Birinin sana 'sana güveniyorum' demesi bu kadar rahatsız edici olabilir mi gerçekten? Carsel, kısa bir süre donuk bir ifadeyle onun sözlerini sindirmeye çalıştı.
Aslında söylediği her şey doğruydu. Onu sevmiyordu. Bu yüzden beklentisi yoktu ve beklentisinin boşa çıkacağından şüphe duymasına da gerek yoktu. Ve kıskançlık...
"Birine bu kadar kolay güvenmek sana yakışmıyor."
"...Carsel?"
“Henüz içinden çıkmadığıma göre... bunu bir şans olarak düşün.”
“Ha... ne diyorsun sen..!”
“Bu sefer başka bir erkeğin adını anma yeter.”
Carsel, onun içinde bırakmış olduğu penisinin tekrar sertleştiğini hissedince, onu yukarı doğru kaldırarak bir koluyla belini sardı. Göğüslerini kavrayan eli, bileğiyle elbiseyi yukarı iterek beyaz göğüslerini ortaya çıkardı.
Onu bu kadar dağınık bir hale getirdikten sonra, ancak o zaman düzgün nefes alabildi. Belini her kaldırışında sallanan ve savrulan göğüsleri, hızlanan nefesi, tatlı inlemeleri, az önceye kadar olan düşüncelerini unutmuş yüzü...
Raul Balan'a karşı duyduğu sıradan kıskançlık, Raul Balan'a gülümsediğinde ve o köpeğin kafasını okşadığında içinden geçenler. Terastaki bahçede onları ilk gördüğü anda, hayatında ilk kez o iğrenç duyguyu hissetmişti.
Raul’un sadece sadık bir yardımcıdan ibaret olduğunu bilmesine rağmen, Carsel’in içindeki kıskançlık dinmemişti. Ve çok geçmeden anlamıştı ki bu kıskançlık sadece Raul’a karşı değildi.

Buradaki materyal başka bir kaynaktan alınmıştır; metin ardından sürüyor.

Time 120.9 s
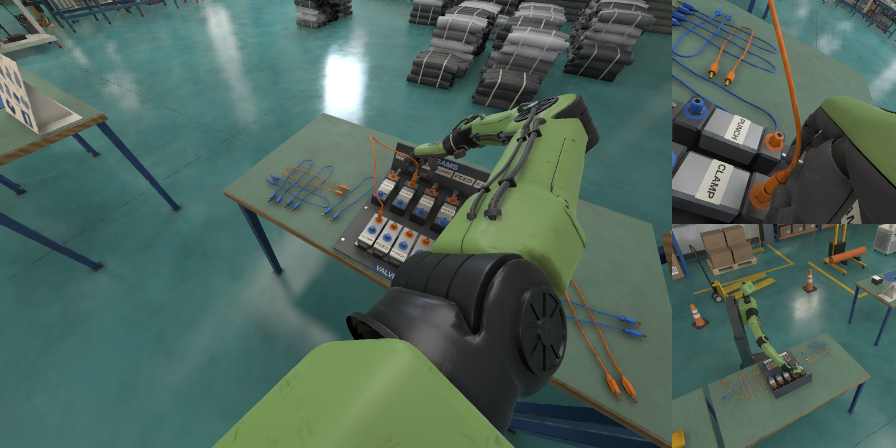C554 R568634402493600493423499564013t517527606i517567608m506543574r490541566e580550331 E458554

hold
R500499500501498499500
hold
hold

Evlenebileceği dükün oğulları, veliaht prens, ondan birkaç övgü dolu söz duyunca hayallere kapılan subaylar... Kıskançlığı gerçekten biliyordu. Kafasında kolayca dönüp duran düşünceleri biliyordu. Erkeklerin sıklıkla beslediği çocuksu sahiplenme duygusunun aşk gibi büyük sözlere ihtiyacı yoktu.
Evet, o Ines'i tekeline almak istiyordu. Carsel, içinde kabaran bu yeni duygudan dolayı kendinden biraz tiksinse de, ardından bir bahane uydurdu. Zaten Ines de onun hayatını baştan sona ele geçirecekti. Onun boynundaki tasma gibi... belki o da elinde bir tasma olmasını istiyordu. Bu o kadar da kötü bir şey sayılmazdı.

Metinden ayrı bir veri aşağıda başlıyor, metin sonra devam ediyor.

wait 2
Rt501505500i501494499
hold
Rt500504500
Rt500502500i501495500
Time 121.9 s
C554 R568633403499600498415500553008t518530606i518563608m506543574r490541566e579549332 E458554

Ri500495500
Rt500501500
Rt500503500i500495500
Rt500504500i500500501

"Dolandırıcı, sapık, sahtekar..." Ines, inlerken bir yandan da her türlü eleştiriyi sıraladı. Başlamadan önce pek işbirlikçi olmasa da, bir kez başladıktan sonra vücudu her zaman itaat ediyordu.
Evet, Carsel’le arasında bir tür uyum vardı. Bazen bu kadar uyumlu olmaları tüylerini diken diken ediyordu. Onun bu konularda baştan beri böyle "yetkin" oluşu sadece bir detay gibi görünse de... Carsel, gözlerini onun beline indirirken, kendi kendine bu fikri düzeltti. Belki de bu işin temeliydi.
Tam ona göreydi ve gerçekten çok iyiydi. Daha önce bundan daha yetenekli bir kadın görmemişti.
Ama eğer Ines Balestena bu konuda beceriksiz olsaydı bile... o haliyle de kesinlikle sevimli olurdu. Yani onun ne yaptığı çok da fark etmezdi — Carsel yine de ona karşı koyamazdı. Çünkü onlar, birlikte olduklarında gerçekten çok uyumluydular.
Carsel bugüne dek hep geçici ve sorumluluk gerektirmeyen ilişkileri tercih etmişti. Bir kadın isterse bir süre eşlik eder, ama karşı taraf daha fazlasını arzulamaya başlarsa hemen uzaklaşırdı. Çünkü onun için hiçbir şey özgürlüğünden daha önemli değildi.
Hayatında çok kadın olmuştu, evet, ama biriyle böylesine derin bir şekilde yakınlaştığı, onun en ince hâlini bile tanıdığı bir ilişki — bu ilk kez yaşadığı bir şeydi. Göz göze gelmeden bile sözcükleri anlayabilmek, sadece onunla birlikteyken hayatın dolduğunu hissetmek, başından ayağına kadar her şeyine sahip olma arzusuyla kavrulmak...
Onun içine her girişinde, daha önceki birlikteliklerinin izleriyle karışan ıslak sesler fazlasıyla müstehcendi. Ines’in göğsü hızla inip kalkıyor, tamamen kendinden geçmiş gibi sarsılıyordu.
'Biraz daha dağılmanı istiyorum. Hiçbir şey düşünemeyecek hâle gelmeni. Sadece benim kollarımdayken böyle olmanı...'
“Hah...”
“Ah, evet, ha...”
Aslında Carsel Escalante, Ines’in gülümsediği her erkeğe içten içe kıskanıyordu. Onun başka birine söylediği sahte bir iltifat bile Carsel’in içini kemiriyordu. Beklenmedik bir şekilde küçük düşürücü, çocukça duygularla doluydu.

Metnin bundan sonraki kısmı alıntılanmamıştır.